Every time I go to weddings and see the happy looks on the bride and grooms faces, I think, “Boy, they’re in for a surprise.” Because that’s what relationships can do to you. They surprise you when you least expect it, good or bad. When you’re dating someone, chances are, they will be on their best behaviour because they want you to find them attractive. But what happens when the wedding guests have all gone and real life starts to sink in? When you realise that marriage is different than dating. I’m so blessed to have received the best relationship advice ever. A piece of advice that has helped keep us together through the good and bad times — be realistic and be kind.
Once the honeymoon period is over, some either stay together despite the initial shocks and some part ways. But don’t forget, there will be factors that will affect the relationship like finances, chores and expectations.

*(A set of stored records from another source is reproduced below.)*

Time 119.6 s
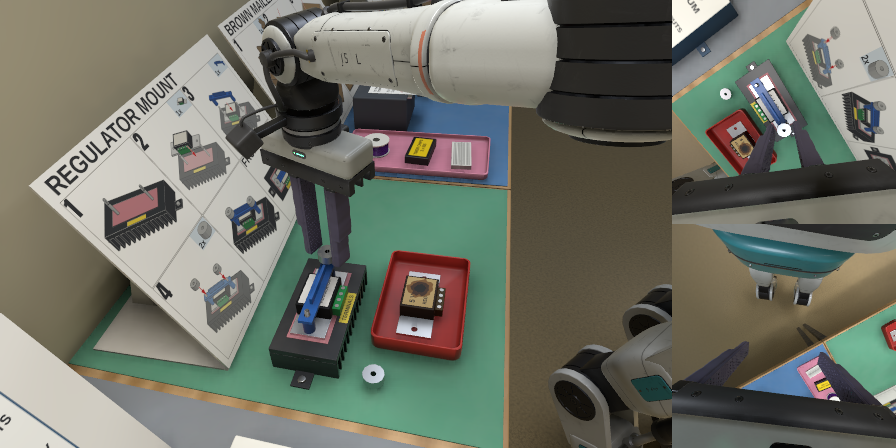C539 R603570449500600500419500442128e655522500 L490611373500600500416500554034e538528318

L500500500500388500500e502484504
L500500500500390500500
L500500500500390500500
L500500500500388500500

Know that every relationship has its ups and downs and that it’s normal to disagree on things. What matters is how you work together as a team. Having realistic expectations doesn’t mean that you have to settle with a partner who isn’t great. It simply means that you have to be OK with a partner who is human, just like you—and who, like you, is imperfect. Our culture puts a lot of pressure on romantic relationships. Unfortunately, that’s not real life.
At the same time, remember to be kind — to yourself and to your partner. Don’t engage in a tit-for-tat mentality. It’s easy to want to quantify how much you do for your partner. However, if you are doing things for your partner, do it because it makes you feel good and not so you can get ahead in the scorebook. Kindness need not be quantified. Most of all, remember to be kind to yourself. Perfection is great but not to the point that you will burn yourself out.